To grasp the key to digital supply chain, digital supply chain finance, and digital supply chain management, it is necessary to first understand their fundamental meaning - the connotation of supply chain, and clarify the relationship between supply chain, supply chain finance, and supply chain management.
The supply chain is essentially a supply and demand chain, which not only considers supply but also demand. It refers to a chain composed of a series of supply and demand links from suppliers to customers.
Generally speaking, the digital supply chain consists of three streams: real logistics, capital flow, and information flow. Real logistics and capital flow form a completely closed loop, that is, using funds to purchase raw materials, converting raw materials into finished products, and converting finished products into funds through a "thrilling leap". A part of the converted funds is used to purchase raw materials, opening a new cycle. The continuous cycle from funds to physical goods, from physical goods to funds, is a very ideal state. However, when a company is not operating well or needs to expand its business, external funds need to be introduced. This activity of introducing external funds is called digital supply chain finance (also known as injection relative to fund providers).

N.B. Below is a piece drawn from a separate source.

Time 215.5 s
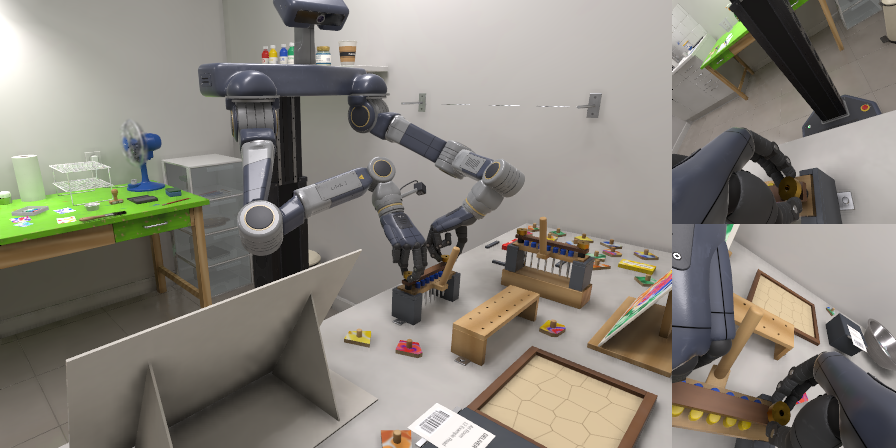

The digital supply chain objectively exists, as long as there is a supply-demand connection with the outside world, it will form a supply chain. It does not exist because of its importance and does not exist if not valued. Of course, a supply chain that exists in a connected form will not consciously generate value and requires efforts from management. So, supply chain management emerged, which is a subjective effort made to enhance supply chain capabilities. It mainly focuses on optimizing one or a few links in the supply chain, and even the entire chain. The ideal state is end-to-end optimization of all supply and demand links from suppliers to customers.
The digital supply chain is universal, and enterprises that are connected to external supply and demand have their supply chain. To survive and develop better, enterprises should strive to manage their supply chain. Business operations must obtain resources from the outside world, and suppliers are the ones who supply resources to the enterprise. Supplier management is an important component of supply chain management. Funds are also resources that enterprises obtain from the outside world, and financial institutions are also suppliers to enterprises. However, in the current situation, fund suppliers are very strong.